Федор начал сказывать с самого начала, про свою придумку с круговертью, про радость из-за этой невидали, про князя Сурайского и отъезд к пану Загребе. Закончил сказ о трагической встрече с главным католиком, коего все звали Кардиналом.
– Где находится твой Сурайск? – спросил командир.
– Сурайск он и есть Сурайск, – ответил пленный, всем своим видом показывая, будто город и есть центр земли.
– Какие города знаешь вокруг? – спросил Турарбек.
– Слышал про город Нагорье, Хлепень, Осугу, Ржев.
– Далеко от вашего города расположен Ржев?
– Знаю, что наш воевода доезжал до него за половину дня.
– Пан Загреба это, тот, который живет на острове?

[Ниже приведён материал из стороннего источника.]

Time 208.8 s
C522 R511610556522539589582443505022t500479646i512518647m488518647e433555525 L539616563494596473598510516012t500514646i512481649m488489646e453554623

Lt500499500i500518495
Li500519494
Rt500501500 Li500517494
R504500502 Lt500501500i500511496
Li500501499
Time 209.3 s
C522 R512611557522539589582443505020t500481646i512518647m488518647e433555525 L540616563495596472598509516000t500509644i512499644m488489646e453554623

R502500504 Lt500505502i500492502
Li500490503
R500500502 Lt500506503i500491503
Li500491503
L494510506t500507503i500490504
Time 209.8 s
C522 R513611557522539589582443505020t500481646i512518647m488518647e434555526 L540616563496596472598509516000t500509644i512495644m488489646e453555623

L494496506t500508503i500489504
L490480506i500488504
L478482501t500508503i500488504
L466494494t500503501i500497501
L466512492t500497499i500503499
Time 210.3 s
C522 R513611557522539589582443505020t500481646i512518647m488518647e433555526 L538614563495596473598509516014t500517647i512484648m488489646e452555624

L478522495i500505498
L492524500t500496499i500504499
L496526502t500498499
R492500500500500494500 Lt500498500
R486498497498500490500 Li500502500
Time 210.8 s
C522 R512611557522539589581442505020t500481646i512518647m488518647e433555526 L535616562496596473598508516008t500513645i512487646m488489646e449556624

Его замок водой окружен со всех сторон?
– Точно. Там проходит мост, и одна секция стоит на плоту. Плот на ночь убирают.
– Про город Москву слышал?
– У нас в мастерских судачили, что Москва подмяла под себя Новгород, да еще всю ганзейскую торговлю нарушила.

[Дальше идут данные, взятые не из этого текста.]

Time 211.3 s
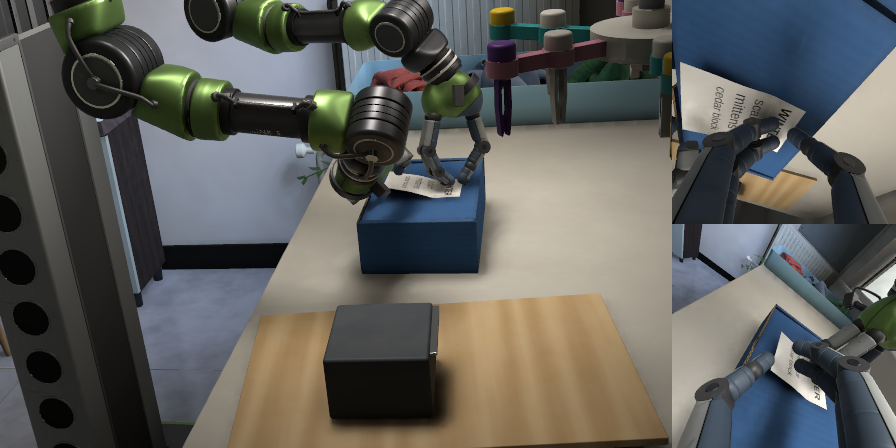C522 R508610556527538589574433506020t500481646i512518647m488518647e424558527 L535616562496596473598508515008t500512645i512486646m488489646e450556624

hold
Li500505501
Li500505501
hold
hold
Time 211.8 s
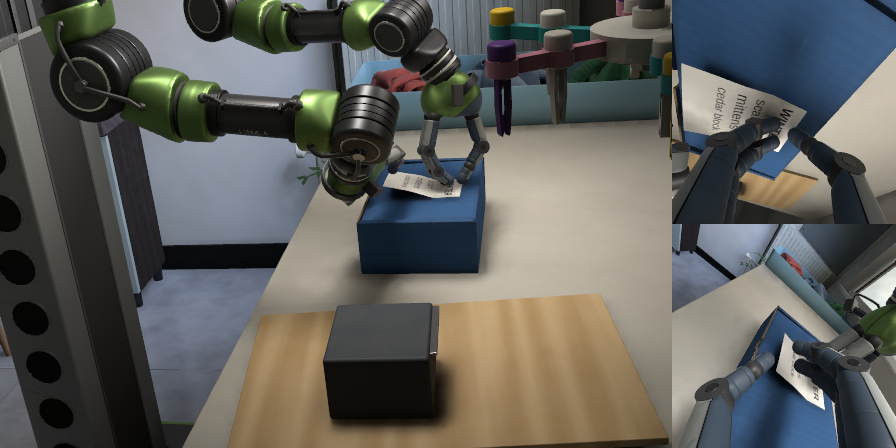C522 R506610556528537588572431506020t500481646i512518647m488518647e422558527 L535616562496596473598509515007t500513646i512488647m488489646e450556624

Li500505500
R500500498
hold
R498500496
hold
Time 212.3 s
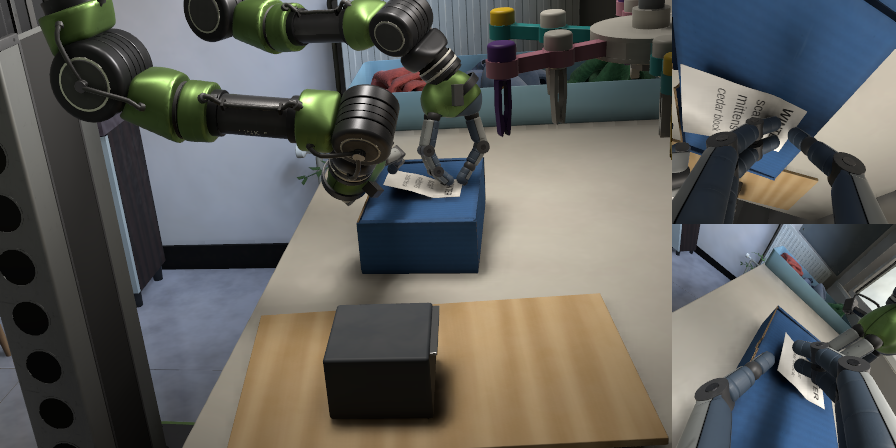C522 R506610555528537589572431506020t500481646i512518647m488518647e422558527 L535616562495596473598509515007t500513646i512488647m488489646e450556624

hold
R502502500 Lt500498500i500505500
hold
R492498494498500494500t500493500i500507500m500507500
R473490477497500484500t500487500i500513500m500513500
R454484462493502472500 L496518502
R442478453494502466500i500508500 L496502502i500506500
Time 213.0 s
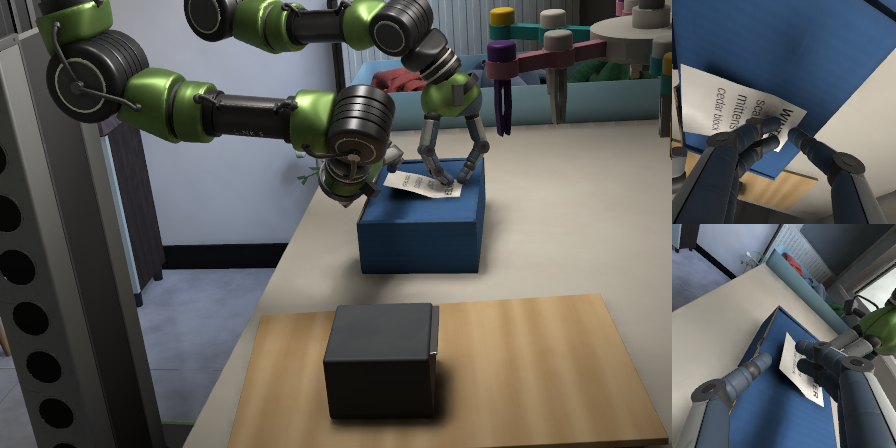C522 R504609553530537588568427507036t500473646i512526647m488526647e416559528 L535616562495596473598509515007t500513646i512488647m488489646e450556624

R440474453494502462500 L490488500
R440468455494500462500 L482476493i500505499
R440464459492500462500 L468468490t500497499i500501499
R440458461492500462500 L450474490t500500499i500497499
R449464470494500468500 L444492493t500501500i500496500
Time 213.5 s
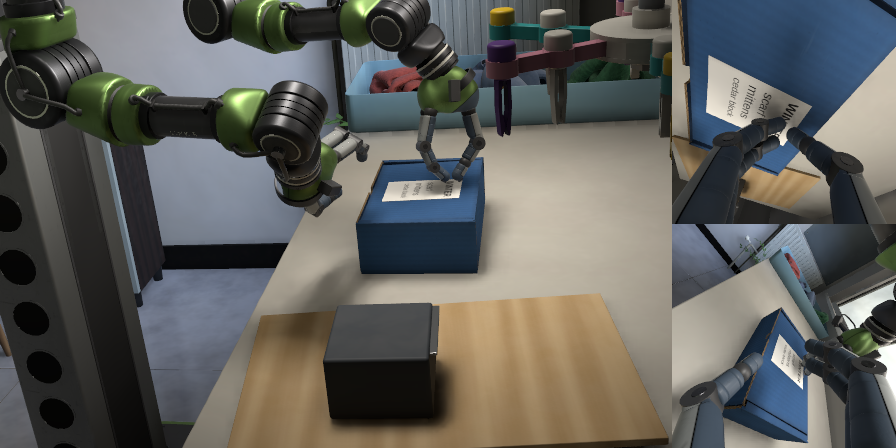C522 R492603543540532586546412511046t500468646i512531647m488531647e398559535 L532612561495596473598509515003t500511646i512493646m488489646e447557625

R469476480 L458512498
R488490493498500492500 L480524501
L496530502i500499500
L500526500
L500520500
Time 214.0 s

– Соображаешь. Значит так, завтра – послезавтра ко мне прибудет посол от Московского князя. Окажешься ему полезным, отпущу. Нет, так отправлю в Крым. Там поглядим какой ты древодел. Ежели и там не пригодишься, тогда не взыщи, продам тебя туркам.
Федора отвели в другую избу. На столе стоял горшок с похлебкой, хлеб. Ему велели есть и отдыхать.
События последних дней подвели Федора к полному опустошению. Оставшись один, он ощутил равнодушие ко всему происходящему, понравится он московскому послу или нет, повезут его в Крым или потом продадут туркам. Ведь главное он избежал сожжения на костре, главное он жив. Запихнув в себя немного еды, рухнул на стоявший здесь же лежак.
Федор никогда не видел Москвы, но воображение нарисовало сказочный город со множеством каменных храмов и золоченных куполов. Привиделись резные терема, расцвеченные яркими красками. Вместе с Дмитрием Михайловичем, его воеводой, шагают они по широкой улице, стены домов выложены плинфой, и направляются к арке с надвратной церковью. Миновали гулкий проход и увидели крыльцо. На нем стоит высокий боярин с посохом в руках.
– Гляди, Федор, – прозвучал голос Бутурлина, – тебе кланяется Московский государь.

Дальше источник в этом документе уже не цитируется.